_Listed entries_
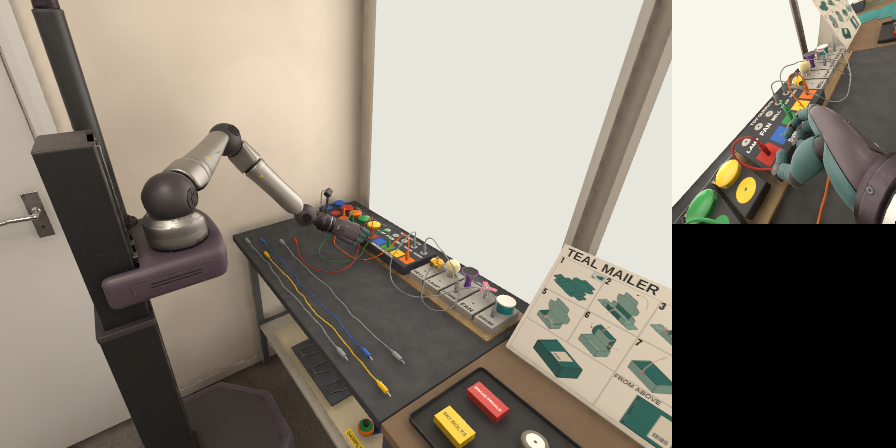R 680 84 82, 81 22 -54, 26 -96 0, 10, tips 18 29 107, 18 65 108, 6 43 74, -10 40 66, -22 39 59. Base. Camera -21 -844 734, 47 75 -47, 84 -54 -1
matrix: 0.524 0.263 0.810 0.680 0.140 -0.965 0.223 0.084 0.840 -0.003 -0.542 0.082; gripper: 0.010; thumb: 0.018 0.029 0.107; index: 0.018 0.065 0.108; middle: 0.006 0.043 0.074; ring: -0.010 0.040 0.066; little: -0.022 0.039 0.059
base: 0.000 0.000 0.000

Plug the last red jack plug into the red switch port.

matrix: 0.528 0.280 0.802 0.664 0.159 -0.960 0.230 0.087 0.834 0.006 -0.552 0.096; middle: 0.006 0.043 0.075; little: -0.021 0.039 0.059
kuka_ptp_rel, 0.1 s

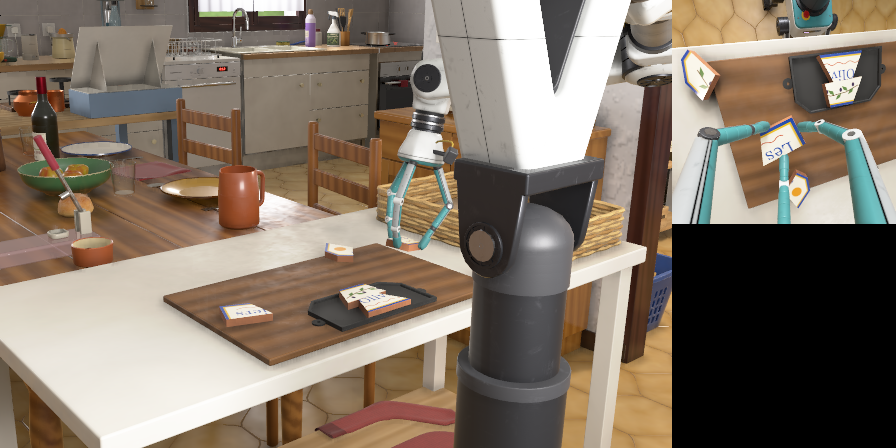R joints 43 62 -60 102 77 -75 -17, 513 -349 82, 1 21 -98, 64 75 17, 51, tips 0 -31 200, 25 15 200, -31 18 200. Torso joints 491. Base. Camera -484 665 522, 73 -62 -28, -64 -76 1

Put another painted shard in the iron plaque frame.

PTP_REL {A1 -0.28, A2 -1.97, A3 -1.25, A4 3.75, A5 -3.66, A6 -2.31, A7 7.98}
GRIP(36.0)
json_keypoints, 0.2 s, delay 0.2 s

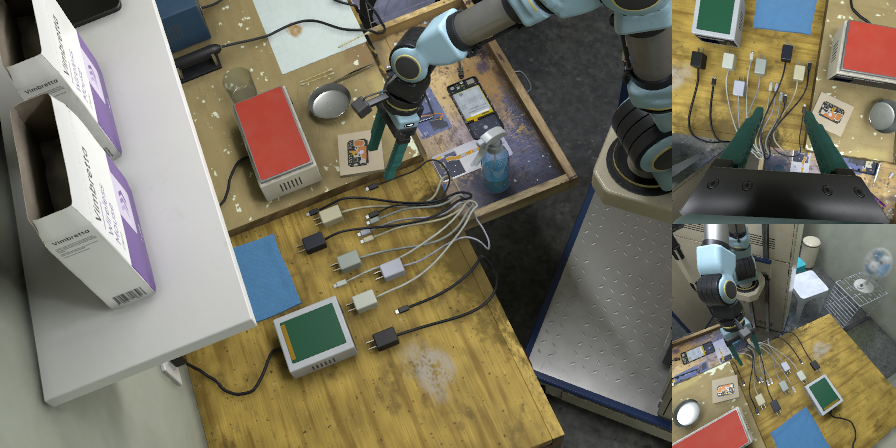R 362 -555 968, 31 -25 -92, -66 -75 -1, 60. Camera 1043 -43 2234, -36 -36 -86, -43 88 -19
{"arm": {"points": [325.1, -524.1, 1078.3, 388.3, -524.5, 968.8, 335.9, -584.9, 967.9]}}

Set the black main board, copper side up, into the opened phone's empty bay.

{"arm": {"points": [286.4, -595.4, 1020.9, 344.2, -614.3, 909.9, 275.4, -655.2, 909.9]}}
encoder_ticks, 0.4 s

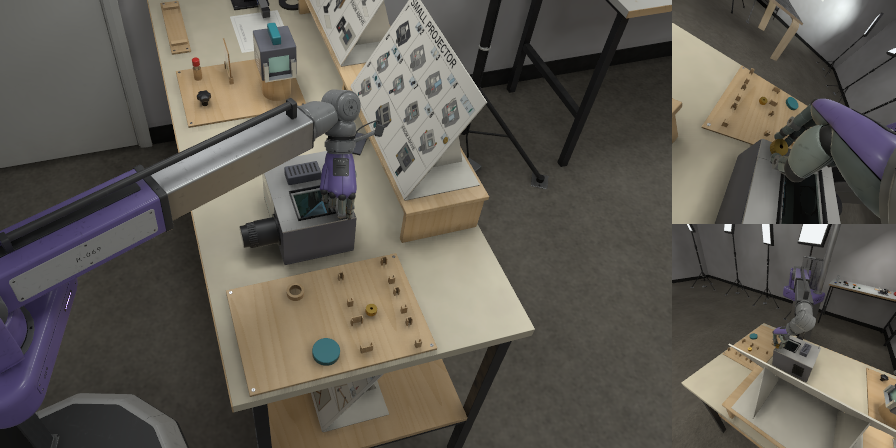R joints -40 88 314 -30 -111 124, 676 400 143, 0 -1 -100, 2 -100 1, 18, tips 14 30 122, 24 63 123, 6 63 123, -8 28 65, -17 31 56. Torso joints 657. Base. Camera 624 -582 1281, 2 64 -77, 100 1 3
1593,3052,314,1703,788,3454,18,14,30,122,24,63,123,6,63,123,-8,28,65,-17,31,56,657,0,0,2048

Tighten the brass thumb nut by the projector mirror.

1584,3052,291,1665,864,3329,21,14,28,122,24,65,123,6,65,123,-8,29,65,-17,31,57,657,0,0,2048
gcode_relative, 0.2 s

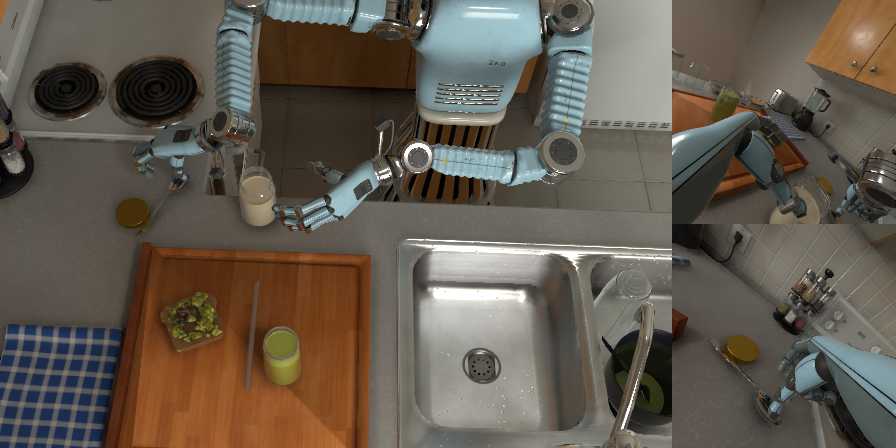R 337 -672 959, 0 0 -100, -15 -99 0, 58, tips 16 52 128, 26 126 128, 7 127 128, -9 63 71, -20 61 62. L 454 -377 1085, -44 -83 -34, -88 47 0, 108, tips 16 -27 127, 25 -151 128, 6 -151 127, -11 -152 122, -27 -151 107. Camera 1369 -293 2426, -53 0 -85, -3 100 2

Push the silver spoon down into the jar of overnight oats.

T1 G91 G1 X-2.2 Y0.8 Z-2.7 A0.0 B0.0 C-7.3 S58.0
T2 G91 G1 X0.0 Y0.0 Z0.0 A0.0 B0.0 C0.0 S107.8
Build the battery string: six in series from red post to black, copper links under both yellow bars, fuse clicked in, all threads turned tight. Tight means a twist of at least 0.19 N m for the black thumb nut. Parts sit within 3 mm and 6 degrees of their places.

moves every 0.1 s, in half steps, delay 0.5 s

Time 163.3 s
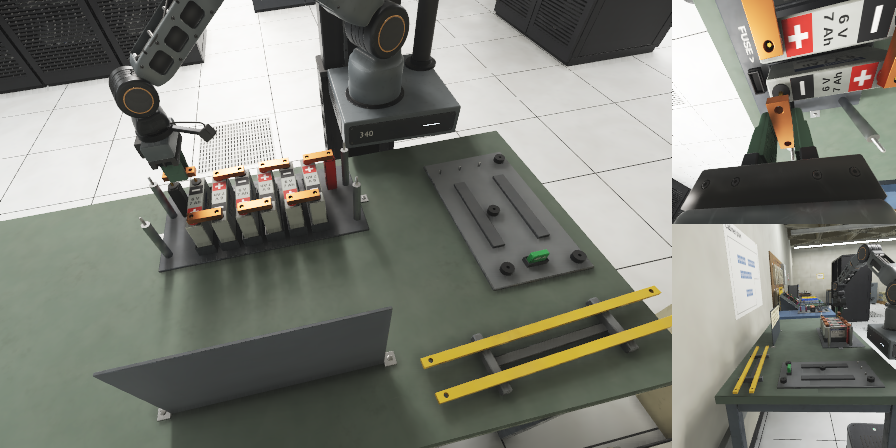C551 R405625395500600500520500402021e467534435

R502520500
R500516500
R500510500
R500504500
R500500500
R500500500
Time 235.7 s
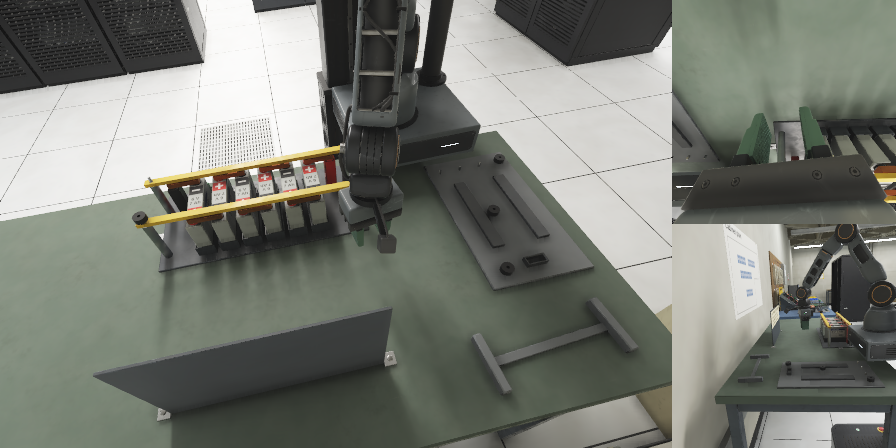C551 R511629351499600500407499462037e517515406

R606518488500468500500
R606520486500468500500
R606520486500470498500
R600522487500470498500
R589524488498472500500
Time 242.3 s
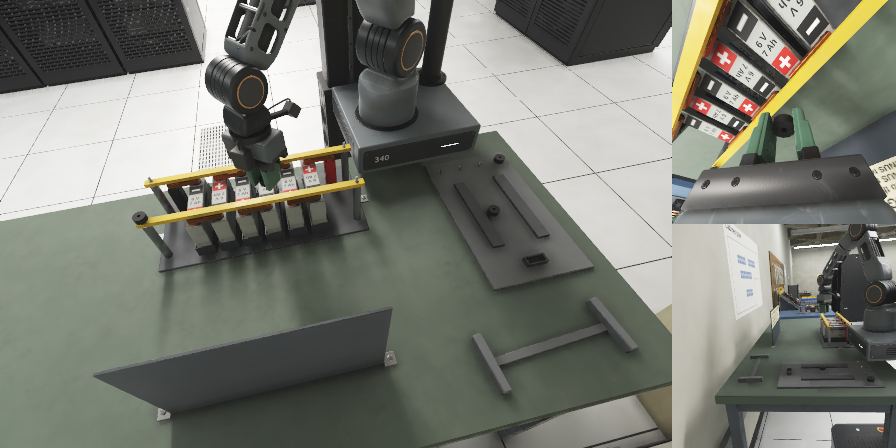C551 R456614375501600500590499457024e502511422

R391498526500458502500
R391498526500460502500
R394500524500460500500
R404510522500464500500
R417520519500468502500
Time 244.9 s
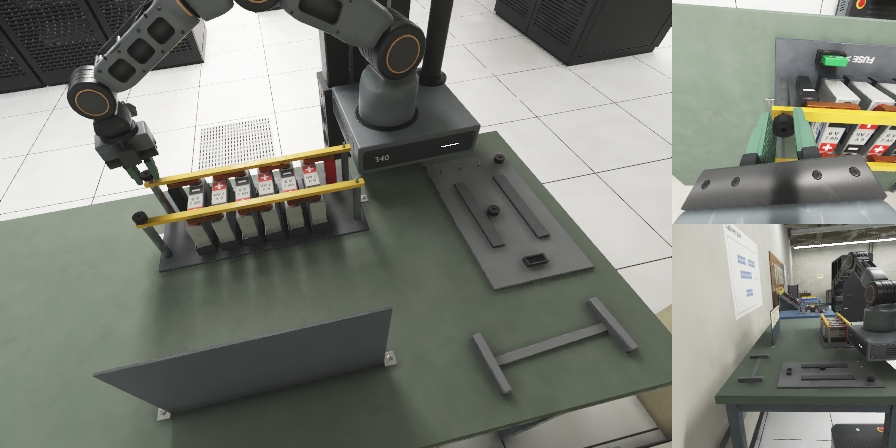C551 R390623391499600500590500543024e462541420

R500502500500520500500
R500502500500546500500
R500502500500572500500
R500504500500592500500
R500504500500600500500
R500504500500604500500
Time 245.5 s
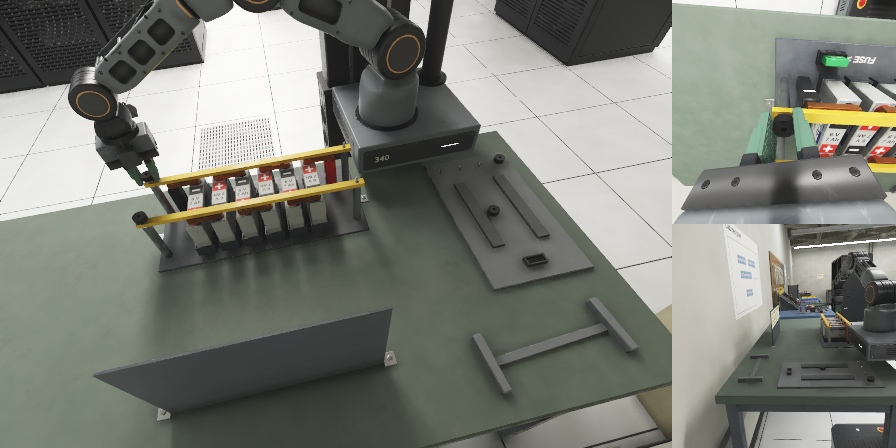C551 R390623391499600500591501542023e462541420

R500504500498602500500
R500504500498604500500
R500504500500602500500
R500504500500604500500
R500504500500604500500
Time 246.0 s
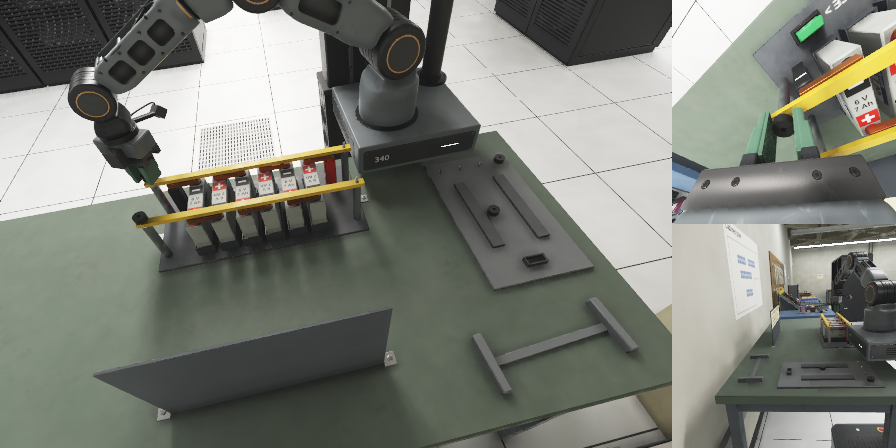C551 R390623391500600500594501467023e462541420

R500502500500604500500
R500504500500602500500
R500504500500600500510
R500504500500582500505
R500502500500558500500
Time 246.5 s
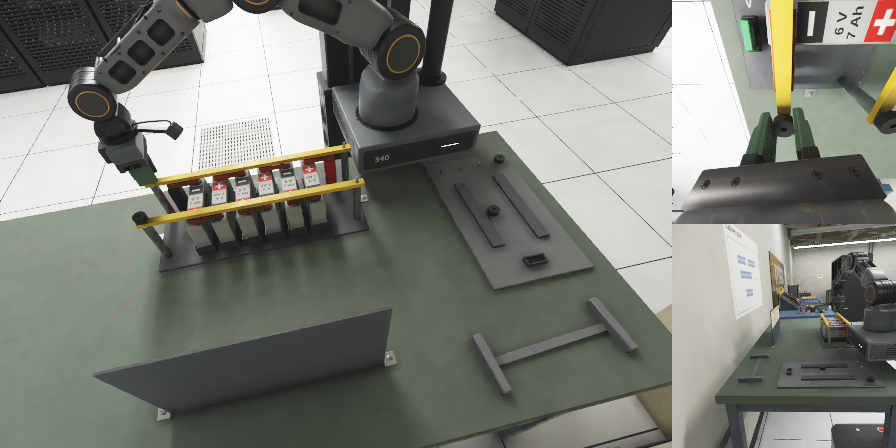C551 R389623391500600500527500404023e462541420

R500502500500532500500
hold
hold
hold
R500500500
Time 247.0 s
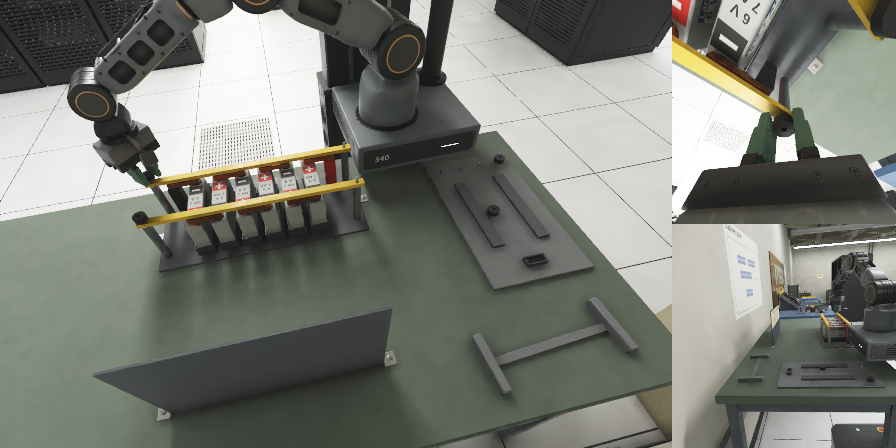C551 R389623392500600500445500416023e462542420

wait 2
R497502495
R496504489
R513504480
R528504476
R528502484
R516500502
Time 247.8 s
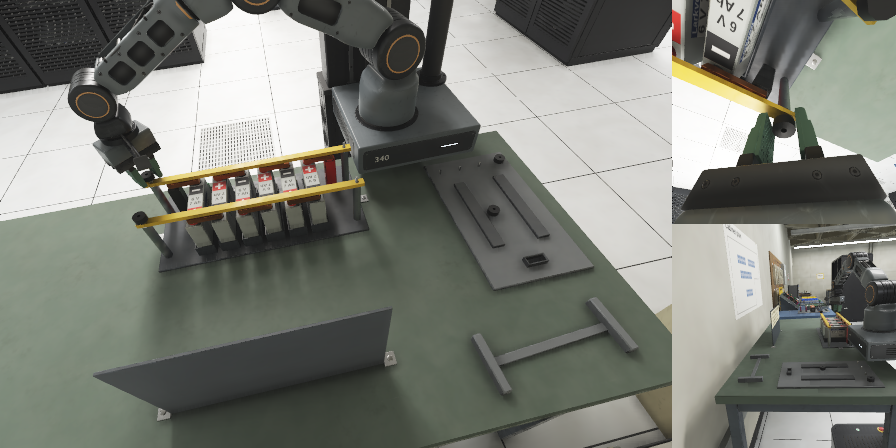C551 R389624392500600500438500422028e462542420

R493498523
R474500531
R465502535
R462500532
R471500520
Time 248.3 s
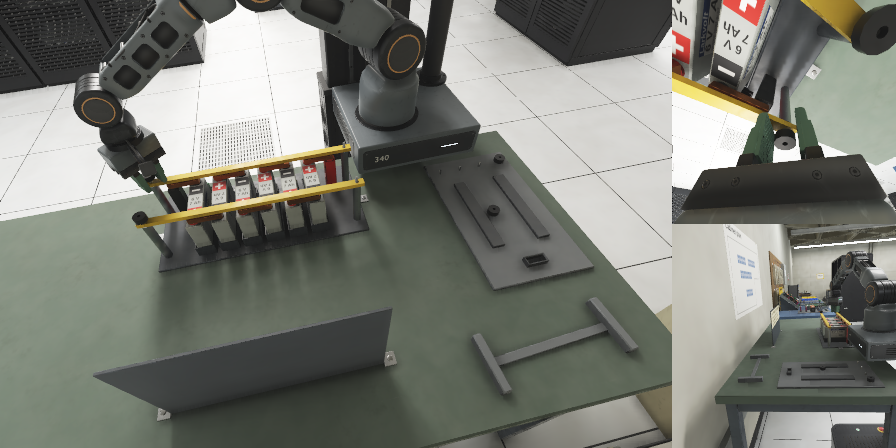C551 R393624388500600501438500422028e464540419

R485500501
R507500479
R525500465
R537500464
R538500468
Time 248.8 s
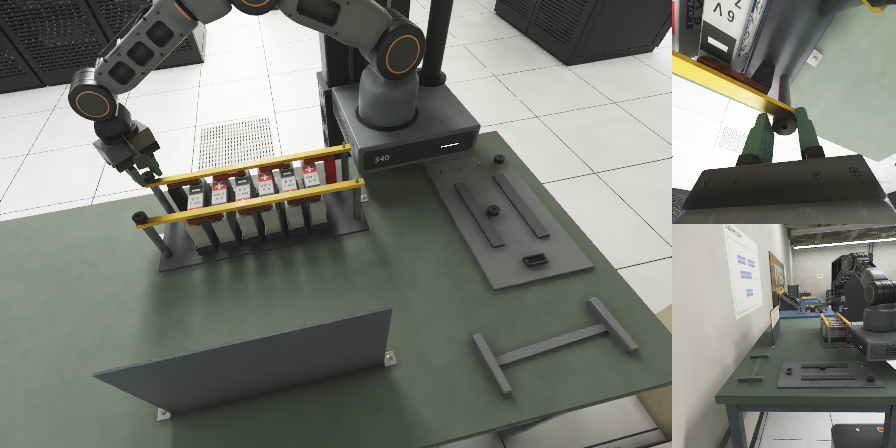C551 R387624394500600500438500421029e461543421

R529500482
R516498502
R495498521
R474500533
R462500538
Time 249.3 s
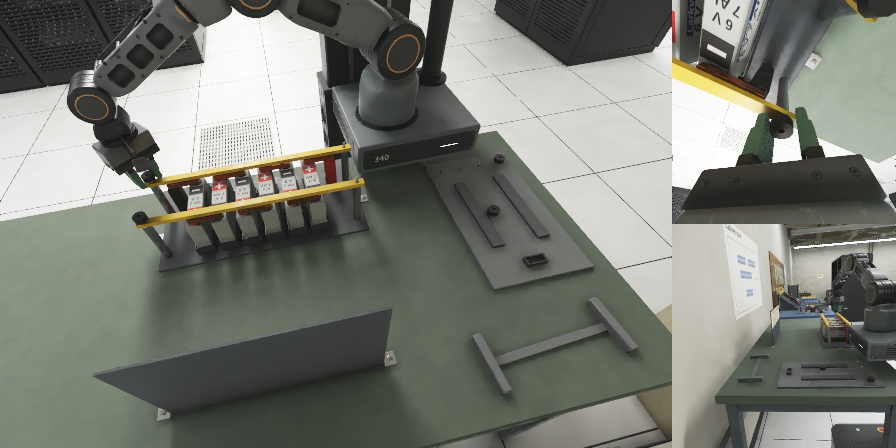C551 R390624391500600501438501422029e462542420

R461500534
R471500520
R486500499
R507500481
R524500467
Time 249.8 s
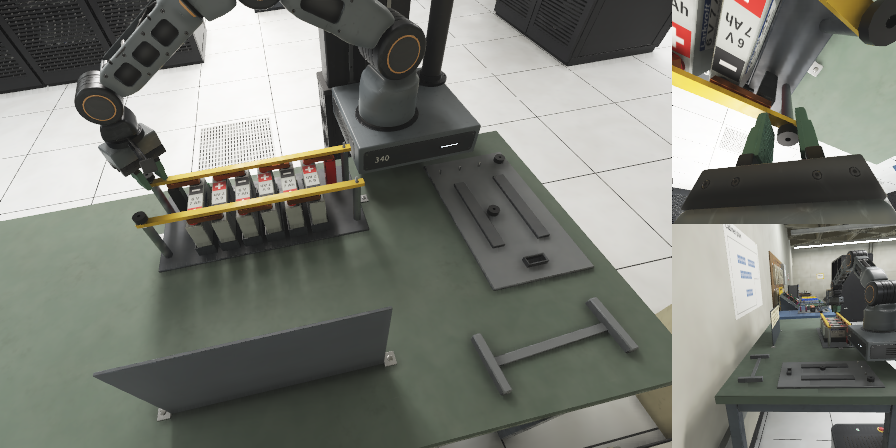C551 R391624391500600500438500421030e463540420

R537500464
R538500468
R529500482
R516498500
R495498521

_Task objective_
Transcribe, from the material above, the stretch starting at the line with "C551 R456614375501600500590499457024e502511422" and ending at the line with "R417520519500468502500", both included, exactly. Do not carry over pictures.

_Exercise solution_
C551 R456614375501600500590499457024e502511422

R391498526500458502500
R391498526500460502500
R394500524500460500500
R404510522500464500500
R417520519500468502500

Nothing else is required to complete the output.